今天早晨五点半启航,大雾,一个多小时后抛锚于新厂,十点二十分经过石首。石首是预计中的第一道拦截关卡,地方海事局的人可能吃午饭去了,“豫信货1518号”及船队的另一条船“豫信货1389号”都未受拦截。下午三点经过监利,是预计中第二道关卡,可直到快出监利界了,海事局的船才追上来了,海巡艇检查了“1499号”船(“1499号”尾随在“1518号”之后),并罚了200元钱,我以为它该继续追上“1518号”了,谁知它又掉头回去杳其它的船去了,整个过程延续将近一个小时,它像一只蜜蜂采花那样,查完了这只查那只,就是不过来查本只(船),我要是会北冥神功或者吸星大法;哼哼。晚上七点经过城陵矶,又是顺利通过。
今天未有斩获,郁闷。
(预计晚上十一点经过洪湖,预计顺利)
2003年7月17日星期四阴转雷阵雨晚
今天初尝胜果。中午十二点多经过鄂黄长江大桥,在大桥下游2公里处被黄石海事局的海巡艇截住,艇上共有五个人,均佩戴执法证。上船后经过一番检查,决定罚款2000元,理由是超载和未按规定填写油类登记薄。执法过程没有什么问题,罚款理由也符合规定。但在罚完款以后,执法人员并没有勒令“1518号”货船卸掉超载货物,而是予以放行。另外,在“1518号”船船长交了2000块钱以后,执法人员又找了2块钱,船长问原因,答曰:如果按2000元罚,要做笔录,还要填写很多文书,为方便大家起见,超载罚999元,未按规定填写油类登记簿罚999元,合计1998元,找零2元。
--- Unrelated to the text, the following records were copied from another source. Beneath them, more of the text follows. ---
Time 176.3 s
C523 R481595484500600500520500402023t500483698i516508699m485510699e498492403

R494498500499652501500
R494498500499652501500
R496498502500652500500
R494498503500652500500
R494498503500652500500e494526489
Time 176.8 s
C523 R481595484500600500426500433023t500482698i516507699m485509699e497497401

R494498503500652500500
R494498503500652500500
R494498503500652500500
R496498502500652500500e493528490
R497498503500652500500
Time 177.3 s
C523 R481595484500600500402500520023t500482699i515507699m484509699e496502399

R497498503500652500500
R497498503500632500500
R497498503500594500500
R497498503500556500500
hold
在“1518号”船被放行后不久,又先后有两条海巡艇来检查,当船长出示了罚款单后,都得以顺利放行,第二次来检查的那条海巡艇放过“1518号”追上了“1518号”前面的一条船,并将船长带上了海巡艇,然后又掉头去查“1518号”后面的一条船。这时,失去了船长的那条船好似失去了主心骨,眼瞅着就要驶向暗礁区,“1518号”船长通过高频电话及时制止了可能发生的危险。当海巡艇再次回来时,这条刚刚脱离危险的船掉头,尾随着海巡艇朝下游驶去。
将近2小时以后,通过“1518号”船上的高频电话得知,被带走的船已经被放行,代价是1000块钱和2条香烟,(在我看来,还有一个代价就是差一点船毁人亡),呆一会儿,停船之后,我打算去问一问那位船长。
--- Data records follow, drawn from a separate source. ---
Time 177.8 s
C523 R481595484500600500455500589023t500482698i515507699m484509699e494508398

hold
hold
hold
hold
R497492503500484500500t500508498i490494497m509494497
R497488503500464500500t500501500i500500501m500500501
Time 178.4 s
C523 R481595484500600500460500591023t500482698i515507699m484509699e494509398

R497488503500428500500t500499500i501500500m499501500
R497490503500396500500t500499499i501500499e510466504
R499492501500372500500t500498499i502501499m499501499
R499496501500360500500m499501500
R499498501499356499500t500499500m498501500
下午四五点钟的时候下起了大雨,江面顿时迷?一片,江水被斗大的雨点砸起了密密的水泡,头顶不时滚过一阵闷雷。驾驶舱里,各自默然,只有高频电话传出各种方言的对话。
2003年7月18日星期五晴晚
“方正1号”(昨天遇险船只)昨晚没有和我所在的“1518号”一起抛锚,为躲避下游其它检查站,“方正1号”连夜航行,所以未能采访到船长,不过“1499号”船的船长接受了采访。说到气愤处,这位船长说自己也要买一台像我手中那样的小摄像机,把地方海事局的违法行径都拍下来,并问我这犯不犯法,我说不犯。过了一会儿,我又告诉他,除非他拿着录像带去要挟和敲诈别人,那就另当别论了。
昨晚,船没有连夜航行,是想拖近时间,今晚在安庆上游的吉阳矶拍摄。因为郭玉才和船上的人说,吉阳矶这个地方到了晚上,江面上会非常壮观,会有无数的船只趁夜航行,只为躲避安庆方面的检查(中午和晚上海事局的人都会正常下班),今天也只航行了140公里,中午十二点就在石阳矶下游2到3公里处抛锚了。
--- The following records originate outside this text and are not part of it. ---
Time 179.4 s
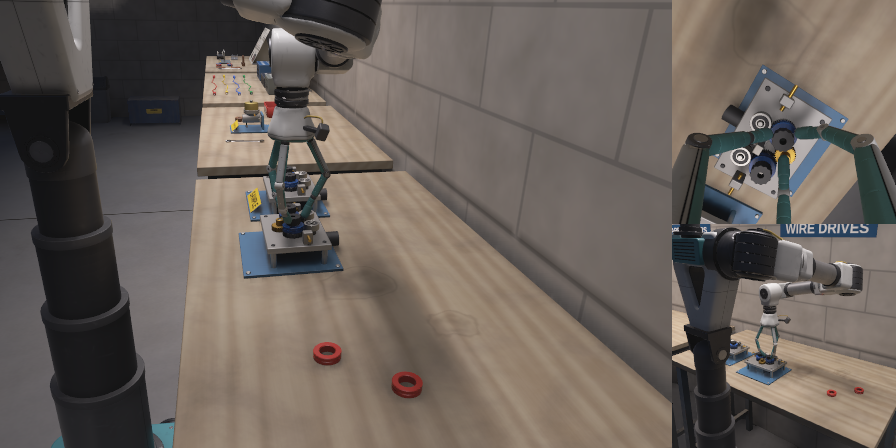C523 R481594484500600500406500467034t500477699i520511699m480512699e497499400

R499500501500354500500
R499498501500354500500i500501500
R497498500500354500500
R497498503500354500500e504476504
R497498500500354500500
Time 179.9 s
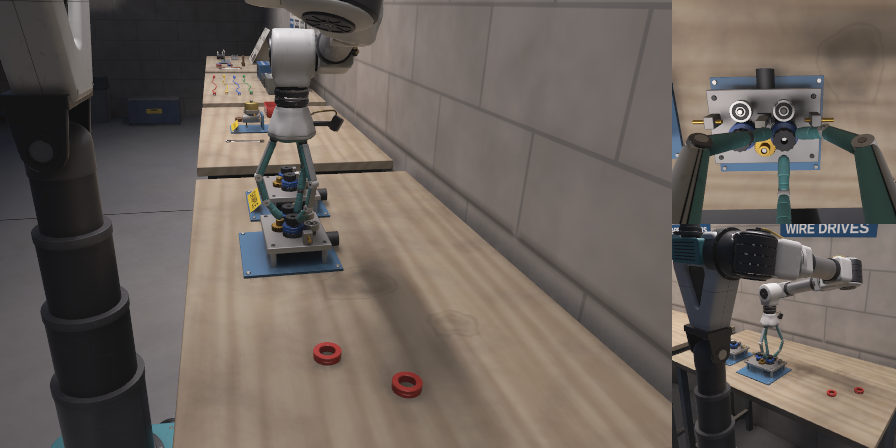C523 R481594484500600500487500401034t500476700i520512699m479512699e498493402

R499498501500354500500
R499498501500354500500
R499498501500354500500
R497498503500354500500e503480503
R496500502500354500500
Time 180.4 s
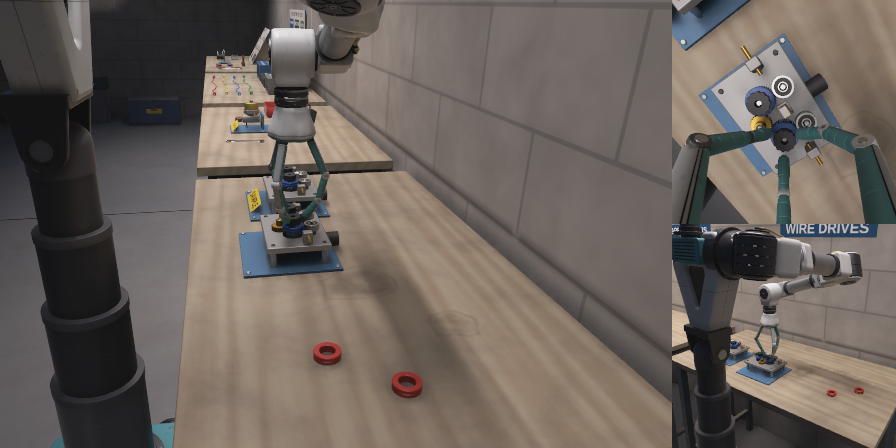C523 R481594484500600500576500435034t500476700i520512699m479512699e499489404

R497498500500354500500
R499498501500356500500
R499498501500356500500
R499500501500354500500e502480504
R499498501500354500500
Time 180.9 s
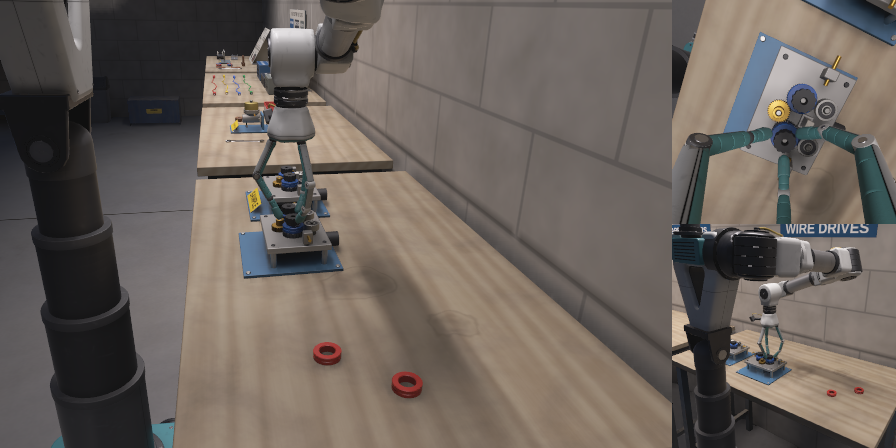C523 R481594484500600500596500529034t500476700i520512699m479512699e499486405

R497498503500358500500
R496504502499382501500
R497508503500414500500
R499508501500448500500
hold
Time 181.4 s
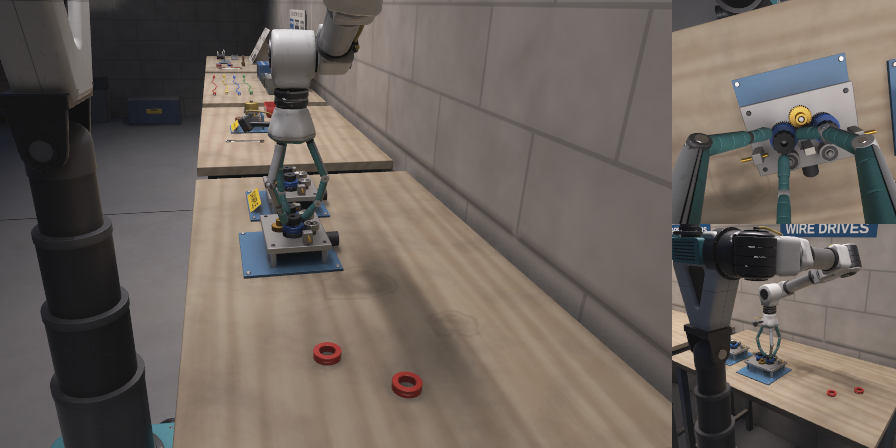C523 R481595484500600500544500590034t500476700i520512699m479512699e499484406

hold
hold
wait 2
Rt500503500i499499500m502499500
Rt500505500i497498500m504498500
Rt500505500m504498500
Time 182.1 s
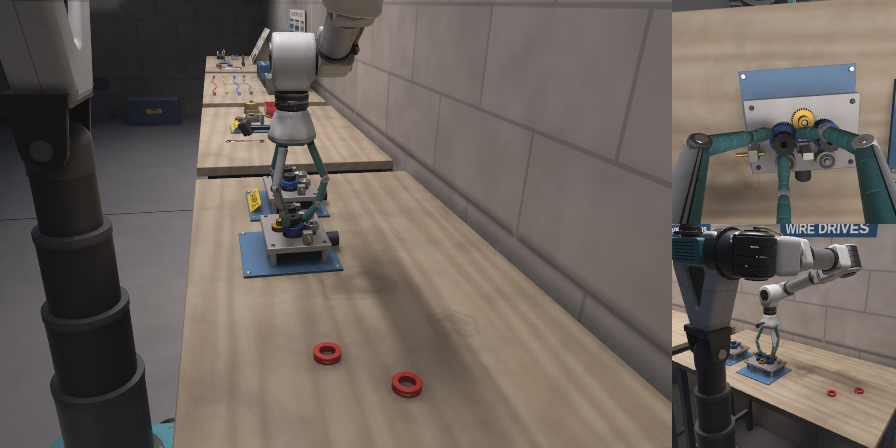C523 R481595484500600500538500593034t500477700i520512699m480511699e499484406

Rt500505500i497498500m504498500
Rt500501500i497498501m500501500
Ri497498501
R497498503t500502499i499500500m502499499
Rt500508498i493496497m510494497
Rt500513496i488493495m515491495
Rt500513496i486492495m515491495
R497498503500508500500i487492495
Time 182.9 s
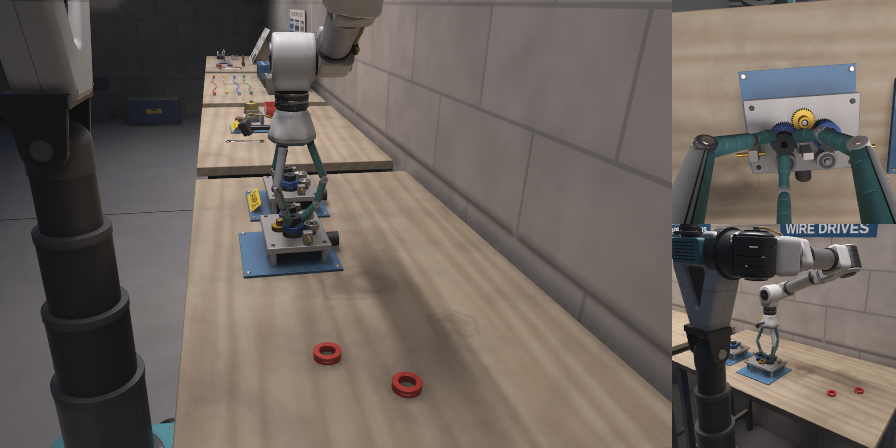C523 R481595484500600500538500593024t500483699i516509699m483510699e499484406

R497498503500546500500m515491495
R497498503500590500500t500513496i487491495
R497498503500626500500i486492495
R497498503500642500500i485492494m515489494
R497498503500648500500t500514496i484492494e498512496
到了晚上十点半,预想中的壮景果然出现了。在这之前上行船只都沿着长江南岸航线行驶到石阳矶按规定横过长江再沿北岸往上游行进。到十点多钟的时候,从上游来的船只多了起来,江面上灯光渐密,但是,所有的船都不开探照灯,所以,看上去就像一条星星河,下行船越来越多,上行船只好在离石阳矶两三公里的位置就开始横过长江,正好在“1518号”的前后。从雷达上看,上行船与下行船都混在了一起,如蚂蚁一般,马达的轰鸣声震耳欲聋,响成一片,高频电话里也传来船和船之间你争我吵的嚷嚷声,有着急上火的还在骂人,整个过程持续了一个多小时。据老郭讲,凌晨二三点还有一拨儿,到时再拍吧。
有一个问题,就是船的局限性太大,我无法跑到正在航行的船只上去问这些船长们,你们怎么都晚上走,白天不走?还有同样的问题,海巡艇检查其它船只的时候,我也无法过去瞧热闹(暗拍)。这实在是太伤脑筋了,只好寄希望于“1518号”船遇到几件像样的事。可到目前为止,行程已过半,只被罚了一次款,人家执法还比较规矩。
长江上一条船的遭遇?行船记?
2003年7月19日星期六晴晚
今天的天气太热了。凌晨两三点钟的千帆竞渡没有如预料出现,一整个白天没有遇到任何一次检查,除了一条在江面来往穿梭卖西瓜的小船,再没有任何船同“1518号”打过招呼,看来这次只好杀翊而归了,为自己准备的押货人身份真是名副其实。
船还在航行,今晚不抛锚。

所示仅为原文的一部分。